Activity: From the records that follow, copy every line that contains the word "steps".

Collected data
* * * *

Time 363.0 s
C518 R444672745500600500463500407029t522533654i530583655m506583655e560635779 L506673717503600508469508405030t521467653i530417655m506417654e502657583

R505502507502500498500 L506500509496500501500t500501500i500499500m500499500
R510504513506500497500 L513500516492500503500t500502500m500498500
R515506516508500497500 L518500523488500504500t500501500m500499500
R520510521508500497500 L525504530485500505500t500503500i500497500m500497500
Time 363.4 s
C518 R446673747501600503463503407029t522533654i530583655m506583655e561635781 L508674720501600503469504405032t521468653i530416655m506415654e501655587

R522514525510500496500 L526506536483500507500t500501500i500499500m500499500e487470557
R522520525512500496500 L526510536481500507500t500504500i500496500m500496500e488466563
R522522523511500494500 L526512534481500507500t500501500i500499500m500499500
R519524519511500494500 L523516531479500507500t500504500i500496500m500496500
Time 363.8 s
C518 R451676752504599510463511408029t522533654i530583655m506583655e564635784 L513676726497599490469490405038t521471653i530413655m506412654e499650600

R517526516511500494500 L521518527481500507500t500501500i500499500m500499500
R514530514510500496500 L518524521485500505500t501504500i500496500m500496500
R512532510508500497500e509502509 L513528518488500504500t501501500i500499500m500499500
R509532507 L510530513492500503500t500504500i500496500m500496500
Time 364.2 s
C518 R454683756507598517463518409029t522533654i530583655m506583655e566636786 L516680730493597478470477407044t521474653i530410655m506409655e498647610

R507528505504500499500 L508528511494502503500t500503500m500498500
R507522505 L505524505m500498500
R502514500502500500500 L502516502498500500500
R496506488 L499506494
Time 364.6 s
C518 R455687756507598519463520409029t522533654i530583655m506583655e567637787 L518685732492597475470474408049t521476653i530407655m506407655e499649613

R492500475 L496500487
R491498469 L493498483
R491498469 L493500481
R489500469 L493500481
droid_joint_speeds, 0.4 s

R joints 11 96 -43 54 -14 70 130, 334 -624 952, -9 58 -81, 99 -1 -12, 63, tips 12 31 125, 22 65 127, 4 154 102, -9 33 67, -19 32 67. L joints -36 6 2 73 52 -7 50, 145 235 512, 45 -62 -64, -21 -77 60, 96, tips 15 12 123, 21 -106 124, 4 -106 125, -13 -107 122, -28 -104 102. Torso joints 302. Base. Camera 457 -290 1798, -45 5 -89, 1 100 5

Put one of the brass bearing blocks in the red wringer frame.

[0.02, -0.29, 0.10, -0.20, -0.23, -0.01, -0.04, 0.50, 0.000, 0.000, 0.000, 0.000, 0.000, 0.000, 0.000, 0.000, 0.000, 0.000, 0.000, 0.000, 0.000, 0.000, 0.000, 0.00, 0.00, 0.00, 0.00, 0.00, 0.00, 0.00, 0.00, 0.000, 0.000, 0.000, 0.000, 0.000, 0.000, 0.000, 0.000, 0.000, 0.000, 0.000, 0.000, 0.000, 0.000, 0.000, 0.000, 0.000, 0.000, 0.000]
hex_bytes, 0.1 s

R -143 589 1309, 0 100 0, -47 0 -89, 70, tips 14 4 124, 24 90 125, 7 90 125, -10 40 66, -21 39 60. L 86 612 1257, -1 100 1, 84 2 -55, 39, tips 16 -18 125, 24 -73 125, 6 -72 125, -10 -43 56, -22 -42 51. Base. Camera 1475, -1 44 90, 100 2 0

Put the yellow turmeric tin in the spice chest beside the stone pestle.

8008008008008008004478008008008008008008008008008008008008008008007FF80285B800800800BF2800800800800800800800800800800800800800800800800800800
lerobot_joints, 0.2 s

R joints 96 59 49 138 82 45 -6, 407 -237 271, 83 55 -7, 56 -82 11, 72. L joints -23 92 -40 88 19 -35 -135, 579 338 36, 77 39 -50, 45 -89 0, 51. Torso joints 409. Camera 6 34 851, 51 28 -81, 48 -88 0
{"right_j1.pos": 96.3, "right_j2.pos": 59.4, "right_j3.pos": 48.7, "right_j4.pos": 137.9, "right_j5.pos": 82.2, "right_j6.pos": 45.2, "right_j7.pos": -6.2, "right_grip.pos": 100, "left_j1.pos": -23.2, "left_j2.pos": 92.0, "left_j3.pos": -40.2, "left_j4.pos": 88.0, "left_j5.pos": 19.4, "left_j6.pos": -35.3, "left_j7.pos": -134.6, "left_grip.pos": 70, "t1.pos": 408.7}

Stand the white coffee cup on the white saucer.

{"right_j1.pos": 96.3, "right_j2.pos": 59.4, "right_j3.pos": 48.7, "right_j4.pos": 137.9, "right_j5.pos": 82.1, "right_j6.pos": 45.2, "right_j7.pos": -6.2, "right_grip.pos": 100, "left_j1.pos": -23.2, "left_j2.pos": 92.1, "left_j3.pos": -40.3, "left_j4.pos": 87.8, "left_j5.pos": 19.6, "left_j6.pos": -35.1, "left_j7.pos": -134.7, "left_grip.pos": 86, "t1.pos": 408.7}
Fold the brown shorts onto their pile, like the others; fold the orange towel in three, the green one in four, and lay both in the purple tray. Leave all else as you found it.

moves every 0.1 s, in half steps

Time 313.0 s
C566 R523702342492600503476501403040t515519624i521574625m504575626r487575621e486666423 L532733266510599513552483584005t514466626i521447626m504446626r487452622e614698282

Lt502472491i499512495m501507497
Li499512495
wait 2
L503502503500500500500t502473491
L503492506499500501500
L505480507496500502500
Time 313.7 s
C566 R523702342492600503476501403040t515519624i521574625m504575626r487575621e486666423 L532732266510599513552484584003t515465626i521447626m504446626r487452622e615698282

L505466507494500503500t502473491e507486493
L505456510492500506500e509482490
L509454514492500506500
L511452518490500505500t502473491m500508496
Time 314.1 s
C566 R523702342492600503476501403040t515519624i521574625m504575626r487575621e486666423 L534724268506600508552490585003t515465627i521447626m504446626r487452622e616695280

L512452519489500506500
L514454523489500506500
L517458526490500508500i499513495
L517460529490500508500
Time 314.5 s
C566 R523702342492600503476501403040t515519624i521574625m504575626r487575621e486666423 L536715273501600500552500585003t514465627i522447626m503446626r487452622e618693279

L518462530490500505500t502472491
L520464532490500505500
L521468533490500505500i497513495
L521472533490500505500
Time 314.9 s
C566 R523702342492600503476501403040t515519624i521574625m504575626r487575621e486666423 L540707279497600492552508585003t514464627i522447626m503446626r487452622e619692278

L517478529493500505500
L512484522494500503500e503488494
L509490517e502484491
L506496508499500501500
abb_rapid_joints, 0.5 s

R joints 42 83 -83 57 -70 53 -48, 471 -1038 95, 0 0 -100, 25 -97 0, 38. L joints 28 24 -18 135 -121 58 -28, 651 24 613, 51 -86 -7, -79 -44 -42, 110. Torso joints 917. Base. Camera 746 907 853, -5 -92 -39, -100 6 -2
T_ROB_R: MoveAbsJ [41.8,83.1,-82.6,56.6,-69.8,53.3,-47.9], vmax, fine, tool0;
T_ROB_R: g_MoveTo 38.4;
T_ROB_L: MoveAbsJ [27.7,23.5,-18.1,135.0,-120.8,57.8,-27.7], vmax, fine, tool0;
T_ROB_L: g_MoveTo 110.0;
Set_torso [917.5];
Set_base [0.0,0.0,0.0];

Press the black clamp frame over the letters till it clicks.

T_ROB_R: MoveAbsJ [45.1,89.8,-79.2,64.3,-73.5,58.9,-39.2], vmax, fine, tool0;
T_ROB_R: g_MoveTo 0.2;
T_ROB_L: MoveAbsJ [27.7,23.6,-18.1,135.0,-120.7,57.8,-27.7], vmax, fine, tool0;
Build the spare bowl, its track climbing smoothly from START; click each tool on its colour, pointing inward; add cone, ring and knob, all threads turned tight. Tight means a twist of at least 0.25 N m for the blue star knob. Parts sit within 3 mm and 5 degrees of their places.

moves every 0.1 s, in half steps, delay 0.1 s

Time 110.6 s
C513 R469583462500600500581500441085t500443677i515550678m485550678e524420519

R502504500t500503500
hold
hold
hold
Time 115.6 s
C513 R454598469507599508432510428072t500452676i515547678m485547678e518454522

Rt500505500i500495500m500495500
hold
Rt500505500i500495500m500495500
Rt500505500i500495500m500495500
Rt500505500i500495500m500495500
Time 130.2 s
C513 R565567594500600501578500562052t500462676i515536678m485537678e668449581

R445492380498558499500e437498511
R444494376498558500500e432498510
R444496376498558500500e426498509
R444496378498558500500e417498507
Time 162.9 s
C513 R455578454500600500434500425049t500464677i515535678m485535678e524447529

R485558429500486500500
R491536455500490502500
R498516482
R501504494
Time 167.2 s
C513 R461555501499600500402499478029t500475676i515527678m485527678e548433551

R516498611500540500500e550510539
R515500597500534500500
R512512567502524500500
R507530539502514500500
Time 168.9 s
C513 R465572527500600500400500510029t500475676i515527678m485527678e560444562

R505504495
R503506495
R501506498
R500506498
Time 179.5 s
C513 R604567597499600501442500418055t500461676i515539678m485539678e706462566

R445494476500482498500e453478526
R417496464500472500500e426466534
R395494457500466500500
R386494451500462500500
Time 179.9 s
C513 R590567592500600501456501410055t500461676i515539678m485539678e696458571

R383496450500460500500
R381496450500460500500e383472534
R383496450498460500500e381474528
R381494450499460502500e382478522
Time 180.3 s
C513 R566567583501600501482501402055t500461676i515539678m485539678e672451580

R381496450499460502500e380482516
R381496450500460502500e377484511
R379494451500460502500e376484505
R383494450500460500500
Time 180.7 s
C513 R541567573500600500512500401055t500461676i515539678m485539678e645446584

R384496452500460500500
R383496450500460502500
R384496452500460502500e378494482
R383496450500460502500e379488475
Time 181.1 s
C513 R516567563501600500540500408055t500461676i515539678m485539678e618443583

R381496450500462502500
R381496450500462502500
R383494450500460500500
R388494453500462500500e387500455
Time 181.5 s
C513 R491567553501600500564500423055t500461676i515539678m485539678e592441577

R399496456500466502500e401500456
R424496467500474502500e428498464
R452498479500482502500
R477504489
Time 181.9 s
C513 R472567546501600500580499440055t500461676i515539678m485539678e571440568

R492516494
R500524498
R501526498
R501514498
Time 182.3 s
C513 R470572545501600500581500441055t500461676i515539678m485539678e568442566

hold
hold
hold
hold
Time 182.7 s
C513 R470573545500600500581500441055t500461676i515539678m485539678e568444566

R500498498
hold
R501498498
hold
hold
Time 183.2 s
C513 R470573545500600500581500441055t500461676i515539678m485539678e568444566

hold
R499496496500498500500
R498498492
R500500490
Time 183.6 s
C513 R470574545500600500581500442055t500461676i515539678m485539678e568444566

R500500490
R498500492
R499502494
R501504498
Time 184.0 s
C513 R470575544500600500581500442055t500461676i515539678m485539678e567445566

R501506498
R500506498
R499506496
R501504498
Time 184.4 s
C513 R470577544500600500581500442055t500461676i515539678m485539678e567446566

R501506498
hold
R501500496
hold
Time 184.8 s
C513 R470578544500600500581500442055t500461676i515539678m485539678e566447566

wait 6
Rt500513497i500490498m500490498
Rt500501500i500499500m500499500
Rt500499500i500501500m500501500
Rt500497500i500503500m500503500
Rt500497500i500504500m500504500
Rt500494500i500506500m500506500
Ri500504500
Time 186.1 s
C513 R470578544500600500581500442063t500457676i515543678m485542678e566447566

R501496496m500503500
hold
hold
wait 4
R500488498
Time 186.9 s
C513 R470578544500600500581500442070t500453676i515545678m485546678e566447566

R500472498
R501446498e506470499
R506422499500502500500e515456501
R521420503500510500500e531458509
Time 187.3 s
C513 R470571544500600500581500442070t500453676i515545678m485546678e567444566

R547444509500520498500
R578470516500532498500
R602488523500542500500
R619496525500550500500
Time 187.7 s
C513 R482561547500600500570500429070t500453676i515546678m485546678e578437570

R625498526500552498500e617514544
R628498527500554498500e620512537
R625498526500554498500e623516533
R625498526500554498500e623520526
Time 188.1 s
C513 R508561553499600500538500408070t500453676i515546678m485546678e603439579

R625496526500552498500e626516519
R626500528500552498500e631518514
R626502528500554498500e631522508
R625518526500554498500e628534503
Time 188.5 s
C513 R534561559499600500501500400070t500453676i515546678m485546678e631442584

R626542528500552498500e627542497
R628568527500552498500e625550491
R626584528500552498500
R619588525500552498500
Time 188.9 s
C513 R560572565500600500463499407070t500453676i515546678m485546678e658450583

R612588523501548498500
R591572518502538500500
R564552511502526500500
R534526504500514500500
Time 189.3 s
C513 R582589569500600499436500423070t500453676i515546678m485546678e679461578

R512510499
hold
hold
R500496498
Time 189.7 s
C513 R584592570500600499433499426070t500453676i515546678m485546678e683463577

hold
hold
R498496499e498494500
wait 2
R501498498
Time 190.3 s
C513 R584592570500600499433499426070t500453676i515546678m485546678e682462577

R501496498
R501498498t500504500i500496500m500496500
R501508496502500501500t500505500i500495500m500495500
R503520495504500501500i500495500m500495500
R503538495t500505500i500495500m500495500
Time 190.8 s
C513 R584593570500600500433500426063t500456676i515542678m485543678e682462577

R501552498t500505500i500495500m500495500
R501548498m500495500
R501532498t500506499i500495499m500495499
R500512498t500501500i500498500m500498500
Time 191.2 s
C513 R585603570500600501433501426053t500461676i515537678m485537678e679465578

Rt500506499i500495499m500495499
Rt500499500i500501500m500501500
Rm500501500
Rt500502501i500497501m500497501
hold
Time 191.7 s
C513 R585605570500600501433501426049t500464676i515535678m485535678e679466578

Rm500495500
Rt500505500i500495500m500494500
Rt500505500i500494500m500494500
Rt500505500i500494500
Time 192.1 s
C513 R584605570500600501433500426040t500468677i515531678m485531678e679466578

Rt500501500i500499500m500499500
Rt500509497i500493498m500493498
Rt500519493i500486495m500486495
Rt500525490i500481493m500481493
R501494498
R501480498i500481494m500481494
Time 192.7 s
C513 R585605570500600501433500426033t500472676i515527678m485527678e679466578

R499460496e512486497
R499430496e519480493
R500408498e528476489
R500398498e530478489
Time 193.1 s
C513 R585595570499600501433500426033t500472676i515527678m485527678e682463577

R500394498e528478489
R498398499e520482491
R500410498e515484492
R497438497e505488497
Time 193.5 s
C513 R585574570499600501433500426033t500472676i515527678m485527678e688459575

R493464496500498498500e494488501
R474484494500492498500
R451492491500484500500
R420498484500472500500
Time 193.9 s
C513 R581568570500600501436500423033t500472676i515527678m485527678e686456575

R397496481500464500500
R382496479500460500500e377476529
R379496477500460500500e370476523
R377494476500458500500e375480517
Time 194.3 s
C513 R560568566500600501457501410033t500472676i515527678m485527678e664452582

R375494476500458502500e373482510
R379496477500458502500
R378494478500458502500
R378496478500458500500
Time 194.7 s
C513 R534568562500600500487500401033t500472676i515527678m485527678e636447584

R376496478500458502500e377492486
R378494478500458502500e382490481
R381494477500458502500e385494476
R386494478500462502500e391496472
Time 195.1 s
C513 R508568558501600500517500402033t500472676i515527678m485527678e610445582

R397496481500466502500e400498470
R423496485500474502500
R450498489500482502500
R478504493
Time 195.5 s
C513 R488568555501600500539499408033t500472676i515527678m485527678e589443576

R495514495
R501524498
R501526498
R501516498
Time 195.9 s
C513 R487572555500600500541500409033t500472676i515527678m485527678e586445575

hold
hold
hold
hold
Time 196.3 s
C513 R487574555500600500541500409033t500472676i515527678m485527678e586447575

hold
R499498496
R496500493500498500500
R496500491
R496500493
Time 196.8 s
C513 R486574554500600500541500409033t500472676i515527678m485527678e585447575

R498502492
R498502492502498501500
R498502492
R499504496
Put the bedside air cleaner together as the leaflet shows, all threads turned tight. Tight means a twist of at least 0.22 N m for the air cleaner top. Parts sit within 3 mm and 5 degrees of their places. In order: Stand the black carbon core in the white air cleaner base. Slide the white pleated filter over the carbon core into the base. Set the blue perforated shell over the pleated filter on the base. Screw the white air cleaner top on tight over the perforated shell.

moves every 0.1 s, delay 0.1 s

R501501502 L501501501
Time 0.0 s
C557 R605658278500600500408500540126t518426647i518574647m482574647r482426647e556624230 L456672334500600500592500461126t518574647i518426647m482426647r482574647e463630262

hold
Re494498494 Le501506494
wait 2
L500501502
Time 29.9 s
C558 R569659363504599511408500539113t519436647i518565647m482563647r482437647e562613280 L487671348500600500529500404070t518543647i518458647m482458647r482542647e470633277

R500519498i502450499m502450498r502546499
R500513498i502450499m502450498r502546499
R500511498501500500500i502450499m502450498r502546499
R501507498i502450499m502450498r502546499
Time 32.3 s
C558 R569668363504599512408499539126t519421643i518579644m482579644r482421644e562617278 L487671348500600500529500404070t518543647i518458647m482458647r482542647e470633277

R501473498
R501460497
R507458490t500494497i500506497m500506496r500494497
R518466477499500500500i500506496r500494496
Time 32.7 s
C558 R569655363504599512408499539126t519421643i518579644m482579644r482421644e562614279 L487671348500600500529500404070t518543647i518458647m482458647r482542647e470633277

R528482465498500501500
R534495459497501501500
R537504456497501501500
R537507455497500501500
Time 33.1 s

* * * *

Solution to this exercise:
moves every 0.1 s, in half steps
moves every 0.1 s, in half steps, delay 0.1 s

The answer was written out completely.